"The most dangerous thing in the world is to try to leap a chasm in two jumps." -- David Lloyd George
I am going to go out on a limb and guess that most of my readers today have never fired an anti-tank missile. Over many years, though I had fired a simulator many times, I have actually really only fired live anti-tank rounds using the hand-held variety a few times, and a live TOW round (not a cement head) from a vehicle only once. Why is that? They are dangerous, but, just as important, these rounds are expensive. Using the real thing in practice would blow up an infantry unit's training budget for the entire year in no time flat. That would leave less resources available for other kinds of training, which have proven over time prove to be far more practical.
Well, I came across some news on Sunday that took me back to this thought. While using dangerous, expensive toys might be fun, especially when you play for the wining team, there will be days when you wished you had stuck to something more useful over time, more practical. I am certainly not one to tell others how to trade, nor invest. What works for some may not work for others. What works for me is a rather conservative style. I try to mesh my own fundamental analysis with my own technical take. I also try to gauge those results against what I see as trends overlaid upon the marketplace from both the macroeconomic and policy making arenas. Coming to one's own conclusions based on all of that is tough enough. There will be those who come along and provide shortcuts. Take that path, if you like. I will stick to the horse that I rode in on.
Just in case you thought that Bitcoin was not volatile enough comes this. The New York Stock Exchange has apparently filed with the SEC a request to allow five Bitcoin-related ETFs to list for trading on the exchange's Arca marketplace. Hmm. Seems kind of aggressive, Sarge. Just what are we talking about here? I kid you not, gang. We are talking about leveraged and inverse funds that for the most part will aim, by tracking Bitcoin futures already trading at the CBOE and the CME, to multiply the actual volatility of the underlying product. Yes, multiply the actual volatility. How's your tolerance for risk, gang?

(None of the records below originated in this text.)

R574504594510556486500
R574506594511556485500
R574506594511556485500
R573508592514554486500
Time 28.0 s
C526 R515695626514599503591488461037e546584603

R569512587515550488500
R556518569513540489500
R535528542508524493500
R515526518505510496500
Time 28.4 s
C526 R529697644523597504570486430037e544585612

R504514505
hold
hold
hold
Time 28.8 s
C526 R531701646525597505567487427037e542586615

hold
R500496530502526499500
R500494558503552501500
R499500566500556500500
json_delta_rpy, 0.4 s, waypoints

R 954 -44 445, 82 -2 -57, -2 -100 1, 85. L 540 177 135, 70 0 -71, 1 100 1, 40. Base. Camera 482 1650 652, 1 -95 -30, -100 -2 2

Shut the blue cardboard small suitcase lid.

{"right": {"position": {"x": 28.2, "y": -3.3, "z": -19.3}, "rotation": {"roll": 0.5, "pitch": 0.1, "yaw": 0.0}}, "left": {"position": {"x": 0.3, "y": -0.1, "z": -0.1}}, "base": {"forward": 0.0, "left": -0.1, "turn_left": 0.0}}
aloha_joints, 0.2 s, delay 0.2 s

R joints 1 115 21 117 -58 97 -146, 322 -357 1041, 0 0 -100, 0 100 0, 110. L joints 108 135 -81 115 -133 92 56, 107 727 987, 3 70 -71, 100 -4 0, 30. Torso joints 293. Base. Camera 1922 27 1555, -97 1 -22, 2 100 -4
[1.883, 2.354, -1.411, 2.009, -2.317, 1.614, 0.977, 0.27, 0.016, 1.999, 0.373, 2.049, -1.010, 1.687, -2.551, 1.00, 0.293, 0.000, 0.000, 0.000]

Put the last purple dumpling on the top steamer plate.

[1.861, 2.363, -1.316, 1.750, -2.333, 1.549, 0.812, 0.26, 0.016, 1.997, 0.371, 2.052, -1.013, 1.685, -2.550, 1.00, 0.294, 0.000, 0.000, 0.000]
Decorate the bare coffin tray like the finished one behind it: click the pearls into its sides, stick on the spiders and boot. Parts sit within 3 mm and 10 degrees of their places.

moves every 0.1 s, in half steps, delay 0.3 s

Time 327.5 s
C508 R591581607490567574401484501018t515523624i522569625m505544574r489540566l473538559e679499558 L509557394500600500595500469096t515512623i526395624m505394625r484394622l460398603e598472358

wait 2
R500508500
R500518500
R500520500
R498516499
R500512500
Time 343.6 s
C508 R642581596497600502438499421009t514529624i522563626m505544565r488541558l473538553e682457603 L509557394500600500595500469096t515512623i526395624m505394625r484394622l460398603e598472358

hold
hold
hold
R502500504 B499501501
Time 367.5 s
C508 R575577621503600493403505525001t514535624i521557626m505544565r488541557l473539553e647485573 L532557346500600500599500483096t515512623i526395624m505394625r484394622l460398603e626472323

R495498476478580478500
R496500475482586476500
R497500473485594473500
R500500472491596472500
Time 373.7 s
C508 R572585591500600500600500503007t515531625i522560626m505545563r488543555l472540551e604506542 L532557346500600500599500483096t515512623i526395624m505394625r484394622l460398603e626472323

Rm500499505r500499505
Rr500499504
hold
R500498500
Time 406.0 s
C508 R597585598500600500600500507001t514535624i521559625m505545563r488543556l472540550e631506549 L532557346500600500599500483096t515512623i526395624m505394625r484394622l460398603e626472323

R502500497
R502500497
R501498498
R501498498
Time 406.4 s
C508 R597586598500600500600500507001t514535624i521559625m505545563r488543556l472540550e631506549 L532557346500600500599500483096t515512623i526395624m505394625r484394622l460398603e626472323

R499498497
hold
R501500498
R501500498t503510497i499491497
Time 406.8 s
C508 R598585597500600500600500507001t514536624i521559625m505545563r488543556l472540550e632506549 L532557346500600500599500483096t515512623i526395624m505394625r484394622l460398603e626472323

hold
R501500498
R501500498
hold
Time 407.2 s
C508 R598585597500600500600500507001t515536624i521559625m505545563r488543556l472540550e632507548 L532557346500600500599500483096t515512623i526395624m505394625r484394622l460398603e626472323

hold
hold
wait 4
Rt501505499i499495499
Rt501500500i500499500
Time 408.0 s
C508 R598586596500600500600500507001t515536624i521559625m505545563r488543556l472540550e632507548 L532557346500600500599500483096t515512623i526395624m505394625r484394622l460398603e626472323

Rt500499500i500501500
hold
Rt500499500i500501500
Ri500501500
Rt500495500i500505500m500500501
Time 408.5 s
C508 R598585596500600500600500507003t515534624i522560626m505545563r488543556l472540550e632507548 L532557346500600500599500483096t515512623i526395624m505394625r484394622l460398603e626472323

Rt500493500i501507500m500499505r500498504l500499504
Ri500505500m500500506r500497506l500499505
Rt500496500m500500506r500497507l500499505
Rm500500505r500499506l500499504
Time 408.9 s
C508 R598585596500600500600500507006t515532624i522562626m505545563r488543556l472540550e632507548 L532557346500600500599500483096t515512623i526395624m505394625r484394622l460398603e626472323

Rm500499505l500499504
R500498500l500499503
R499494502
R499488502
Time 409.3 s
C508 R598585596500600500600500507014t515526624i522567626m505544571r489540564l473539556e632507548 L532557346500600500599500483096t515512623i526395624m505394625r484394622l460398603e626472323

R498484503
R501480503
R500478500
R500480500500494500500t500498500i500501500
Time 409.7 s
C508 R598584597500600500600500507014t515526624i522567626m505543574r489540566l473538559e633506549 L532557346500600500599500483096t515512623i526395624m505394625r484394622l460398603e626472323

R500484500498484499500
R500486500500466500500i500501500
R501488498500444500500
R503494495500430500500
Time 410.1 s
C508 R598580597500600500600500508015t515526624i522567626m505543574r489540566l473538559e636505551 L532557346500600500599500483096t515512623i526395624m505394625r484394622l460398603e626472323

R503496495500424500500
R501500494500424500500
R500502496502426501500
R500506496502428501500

Many of you know how I feel about leveraged ETFs of any kind. I am not really comfortable with the idea. I feel that such a trade-able product is just that: trade-able. Not invest-able. Most leveraged ETFs will tell you upfront that they are not meant to be held long-term, and these ETFs, created by Direxion Asset Management, are no different. The five proposed ETFs will include three Bull Funds, 1.25x, 1.5x, and 2x, as well as two Bear Funds, 1x, and 2x. I repeat: These funds will track futures already trading in Chicago, and not actual Bitcoin.
Make sure you understand that at least from my vantage point, these will be day-trading products, not very likely to successfully accomplish stated goals over longer timeframes. One more thing. When you do fire a missile of any kind, the projectile does indeed reach the target in a hurry. Very easy to forget that anything that happens to be standing behind the gunner gets fried too. Double edged sword.
All Hail Nvidia
Nvidia CEO Jensen Huang opened CES 2018 last night. The well-known leader of one of 2017's best performing tech stocks announced at the annual trade show that Aurora would be making use of the firm's Xavier processor. Who is Aurora? One of 320 companies working with Action Alerts PLUS charity portfolio holding Nvidia (NVDA) to develop autonomous driving technology, according to Nvidia's CEO. The firm also announced that it is working with the likes of Uber, Baidu (BIDU) and Volkswagen (VLKAY) for the first time.
Why is Nvidia's Xavier processor so sought-after across this infant technology? Perhaps it's the ability to deliver 30 trillion deep learning operations per second, while using but 30 watts of power. Wow. someday, the machines really are going to take over, aren't they? In the meantime, let's profit. Need more NVDA news? That's fine, because we indeed have more.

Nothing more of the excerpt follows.